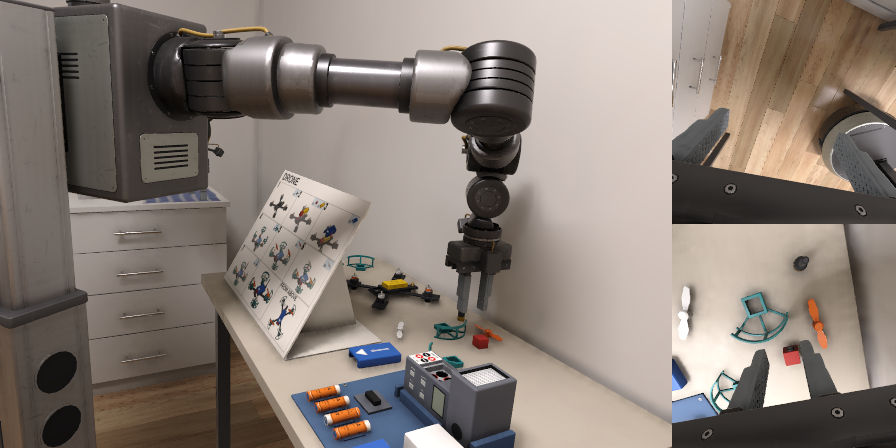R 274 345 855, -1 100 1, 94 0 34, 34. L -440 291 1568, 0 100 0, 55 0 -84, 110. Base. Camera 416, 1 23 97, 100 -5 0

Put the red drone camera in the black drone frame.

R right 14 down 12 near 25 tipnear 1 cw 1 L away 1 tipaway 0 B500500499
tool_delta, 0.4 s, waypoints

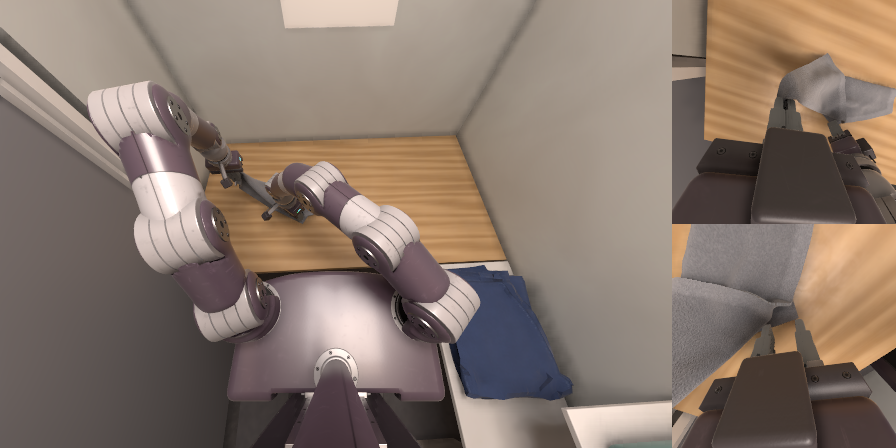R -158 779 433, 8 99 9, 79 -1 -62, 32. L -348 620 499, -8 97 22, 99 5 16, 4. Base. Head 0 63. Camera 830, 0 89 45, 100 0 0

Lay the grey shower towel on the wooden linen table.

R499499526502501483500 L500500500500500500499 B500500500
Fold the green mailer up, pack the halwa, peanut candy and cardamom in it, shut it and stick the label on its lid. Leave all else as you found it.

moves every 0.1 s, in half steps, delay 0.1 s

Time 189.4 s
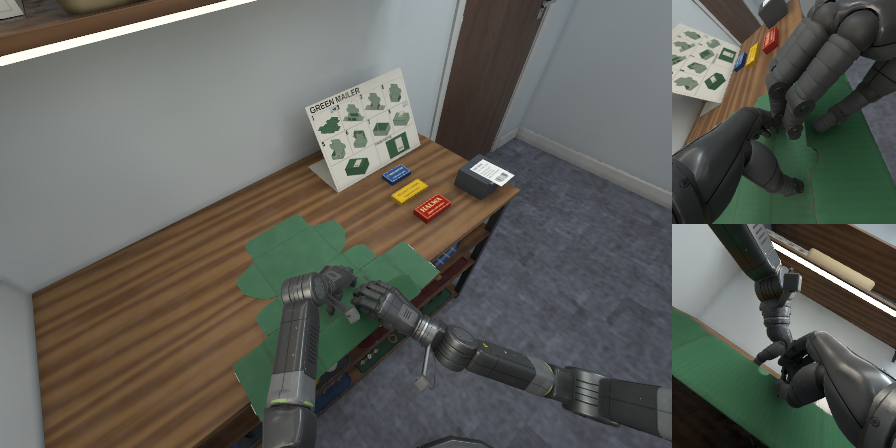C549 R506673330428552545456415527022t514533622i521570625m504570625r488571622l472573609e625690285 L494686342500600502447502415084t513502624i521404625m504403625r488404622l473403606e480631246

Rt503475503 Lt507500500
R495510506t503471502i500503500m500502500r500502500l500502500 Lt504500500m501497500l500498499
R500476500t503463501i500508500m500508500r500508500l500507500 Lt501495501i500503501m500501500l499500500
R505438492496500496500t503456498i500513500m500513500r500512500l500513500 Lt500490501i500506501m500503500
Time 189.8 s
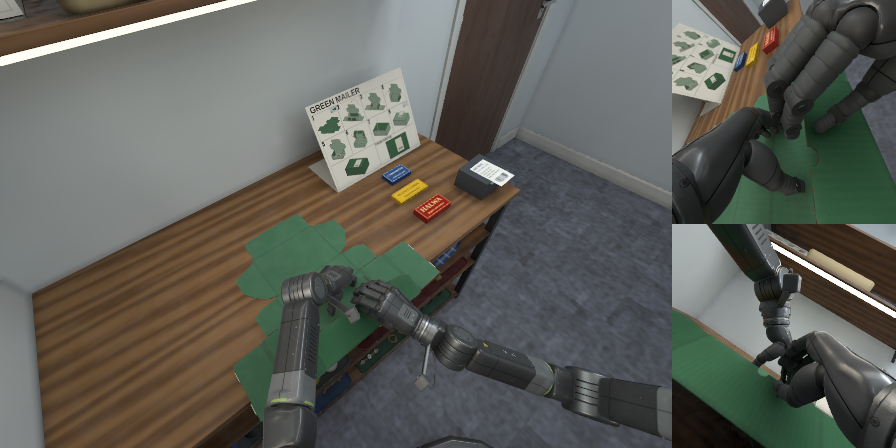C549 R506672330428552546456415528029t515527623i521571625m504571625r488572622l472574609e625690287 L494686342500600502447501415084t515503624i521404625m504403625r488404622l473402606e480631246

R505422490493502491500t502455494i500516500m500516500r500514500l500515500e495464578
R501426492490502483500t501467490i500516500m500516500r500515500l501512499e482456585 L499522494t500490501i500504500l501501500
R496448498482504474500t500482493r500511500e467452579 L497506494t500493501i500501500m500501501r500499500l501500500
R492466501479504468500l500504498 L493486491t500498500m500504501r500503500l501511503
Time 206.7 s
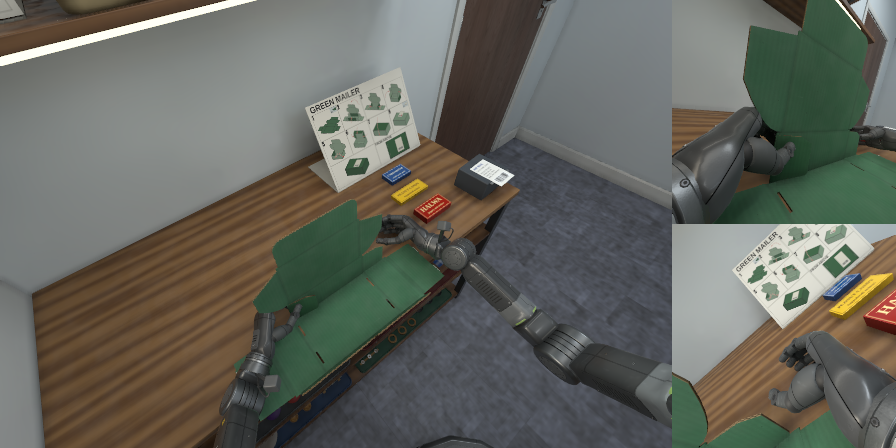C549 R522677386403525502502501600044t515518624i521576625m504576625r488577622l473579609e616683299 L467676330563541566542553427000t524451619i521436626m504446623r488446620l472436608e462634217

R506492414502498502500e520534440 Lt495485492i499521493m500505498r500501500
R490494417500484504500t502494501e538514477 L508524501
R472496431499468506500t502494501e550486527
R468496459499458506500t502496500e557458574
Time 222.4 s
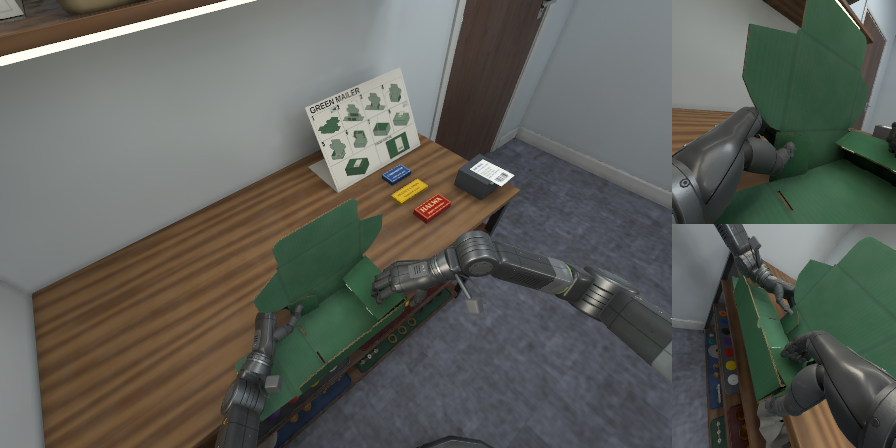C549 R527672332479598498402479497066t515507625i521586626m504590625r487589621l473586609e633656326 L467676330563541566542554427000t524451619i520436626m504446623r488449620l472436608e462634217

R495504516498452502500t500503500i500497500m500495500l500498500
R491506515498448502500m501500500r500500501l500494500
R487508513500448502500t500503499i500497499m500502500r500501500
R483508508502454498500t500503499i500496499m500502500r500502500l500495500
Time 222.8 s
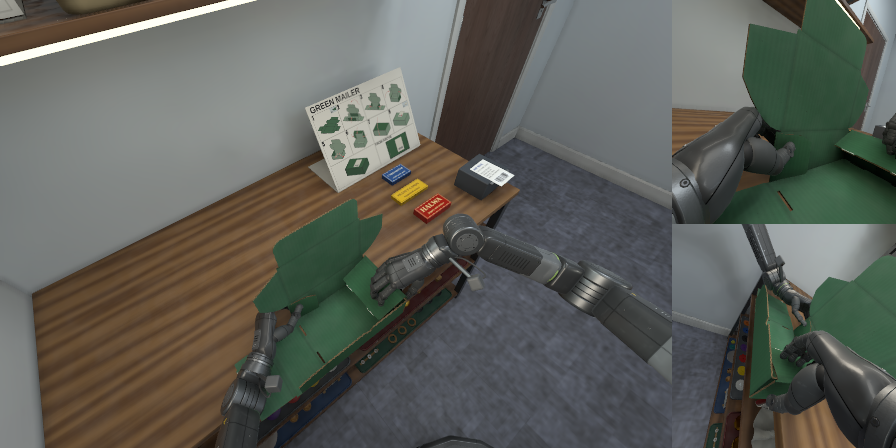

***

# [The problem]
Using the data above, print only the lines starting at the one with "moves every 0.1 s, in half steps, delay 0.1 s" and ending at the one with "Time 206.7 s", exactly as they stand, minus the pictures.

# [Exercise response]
moves every 0.1 s, in half steps, delay 0.1 s

Time 189.4 s
C549 R506673330428552545456415527022t514533622i521570625m504570625r488571622l472573609e625690285 L494686342500600502447502415084t513502624i521404625m504403625r488404622l473403606e480631246

Rt503475503 Lt507500500
R495510506t503471502i500503500m500502500r500502500l500502500 Lt504500500m501497500l500498499
R500476500t503463501i500508500m500508500r500508500l500507500 Lt501495501i500503501m500501500l499500500
R505438492496500496500t503456498i500513500m500513500r500512500l500513500 Lt500490501i500506501m500503500
Time 189.8 s
C549 R506672330428552546456415528029t515527623i521571625m504571625r488572622l472574609e625690287 L494686342500600502447501415084t515503624i521404625m504403625r488404622l473402606e480631246

R505422490493502491500t502455494i500516500m500516500r500514500l500515500e495464578
R501426492490502483500t501467490i500516500m500516500r500515500l501512499e482456585 L499522494t500490501i500504500l501501500
R496448498482504474500t500482493r500511500e467452579 L497506494t500493501i500501500m500501501r500499500l501500500
R492466501479504468500l500504498 L493486491t500498500m500504501r500503500l501511503
Time 206.7 s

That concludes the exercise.